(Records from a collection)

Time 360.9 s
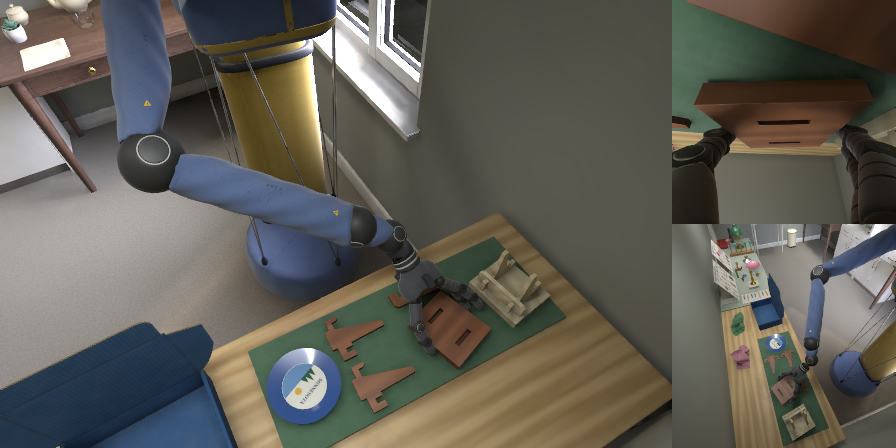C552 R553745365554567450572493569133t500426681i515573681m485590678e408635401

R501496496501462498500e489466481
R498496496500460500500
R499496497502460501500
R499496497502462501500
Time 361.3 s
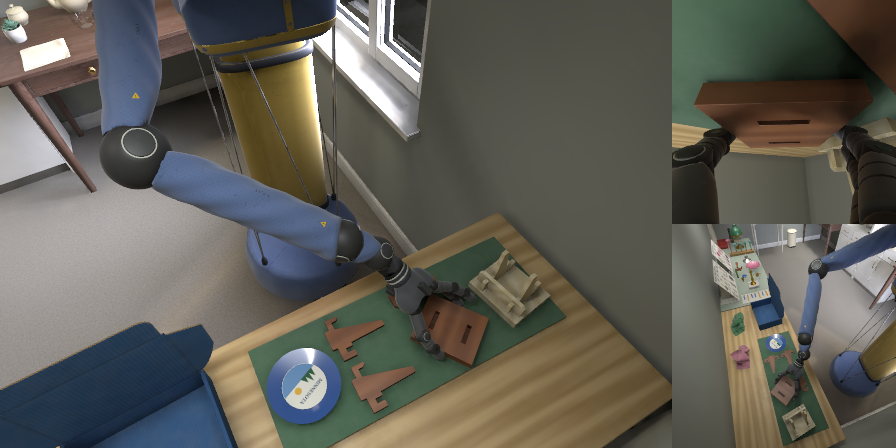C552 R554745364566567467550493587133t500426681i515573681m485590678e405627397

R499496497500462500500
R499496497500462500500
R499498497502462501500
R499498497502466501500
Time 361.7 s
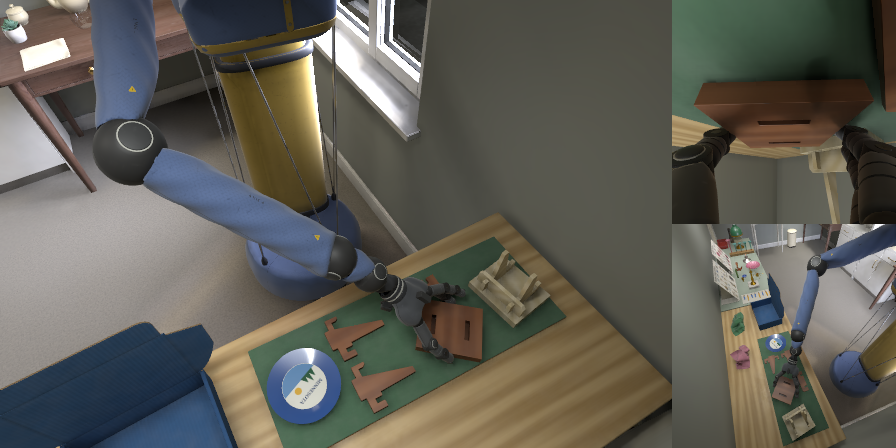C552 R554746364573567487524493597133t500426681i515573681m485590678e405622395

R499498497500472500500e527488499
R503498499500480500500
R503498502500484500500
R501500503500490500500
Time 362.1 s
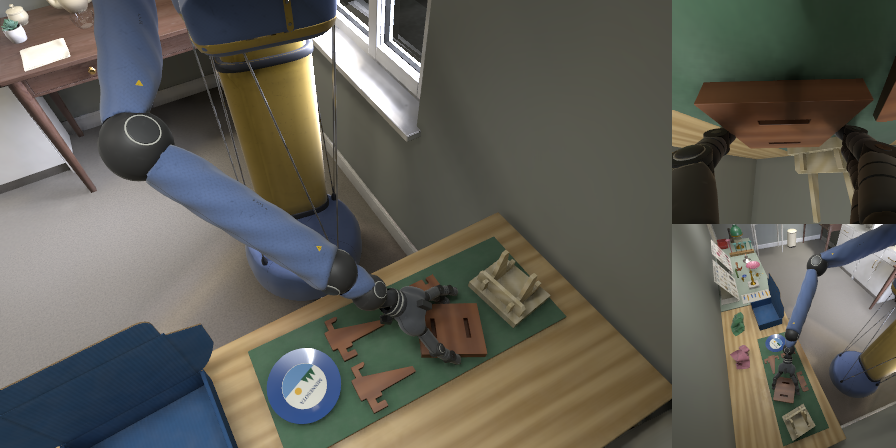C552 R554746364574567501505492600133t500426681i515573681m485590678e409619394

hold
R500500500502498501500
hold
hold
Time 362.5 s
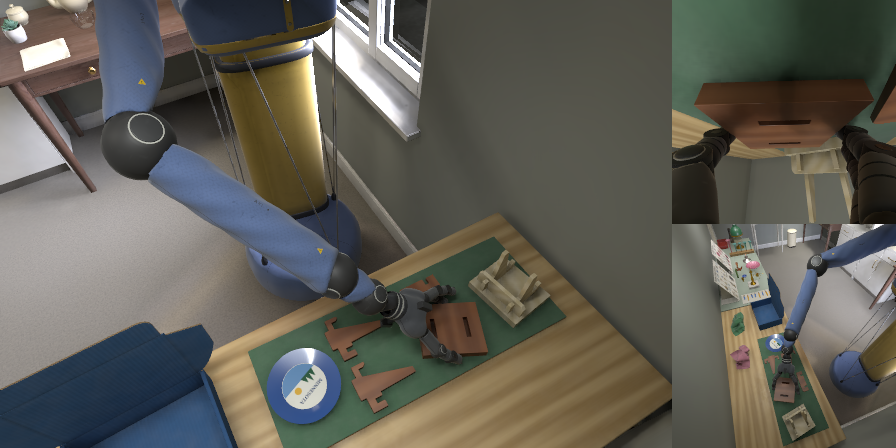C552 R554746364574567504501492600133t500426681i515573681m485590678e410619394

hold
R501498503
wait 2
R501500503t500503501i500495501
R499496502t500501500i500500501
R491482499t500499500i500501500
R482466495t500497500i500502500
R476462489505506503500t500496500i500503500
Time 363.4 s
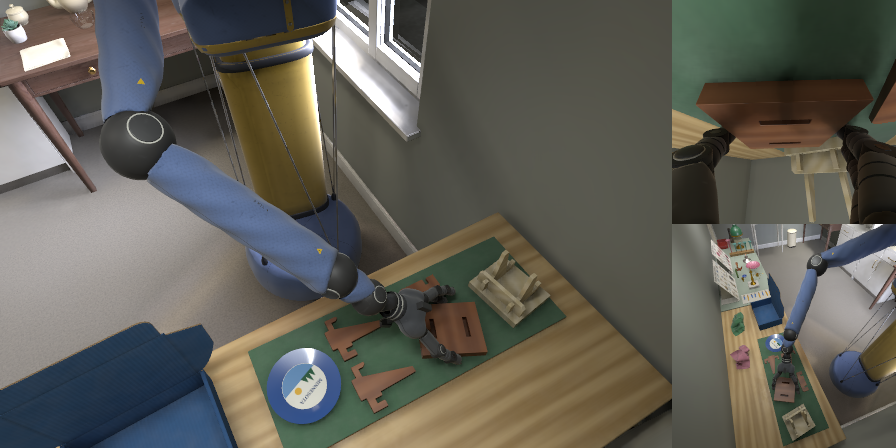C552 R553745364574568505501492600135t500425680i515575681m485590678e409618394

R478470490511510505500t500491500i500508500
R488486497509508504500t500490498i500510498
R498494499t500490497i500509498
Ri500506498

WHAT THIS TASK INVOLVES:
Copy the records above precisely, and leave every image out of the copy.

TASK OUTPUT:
Time 360.9 s
C552 R553745365554567450572493569133t500426681i515573681m485590678e408635401

R501496496501462498500e489466481
R498496496500460500500
R499496497502460501500
R499496497502462501500
Time 361.3 s
C552 R554745364566567467550493587133t500426681i515573681m485590678e405627397

R499496497500462500500
R499496497500462500500
R499498497502462501500
R499498497502466501500
Time 361.7 s
C552 R554746364573567487524493597133t500426681i515573681m485590678e405622395

R499498497500472500500e527488499
R503498499500480500500
R503498502500484500500
R501500503500490500500
Time 362.1 s
C552 R554746364574567501505492600133t500426681i515573681m485590678e409619394

hold
R500500500502498501500
hold
hold
Time 362.5 s
C552 R554746364574567504501492600133t500426681i515573681m485590678e410619394

hold
R501498503
wait 2
R501500503t500503501i500495501
R499496502t500501500i500500501
R491482499t500499500i500501500
R482466495t500497500i500502500
R476462489505506503500t500496500i500503500
Time 363.4 s
C552 R553745364574568505501492600135t500425680i515575681m485590678e409618394

R478470490511510505500t500491500i500508500
R488486497509508504500t500490498i500510498
R498494499t500490497i500509498
Ri500506498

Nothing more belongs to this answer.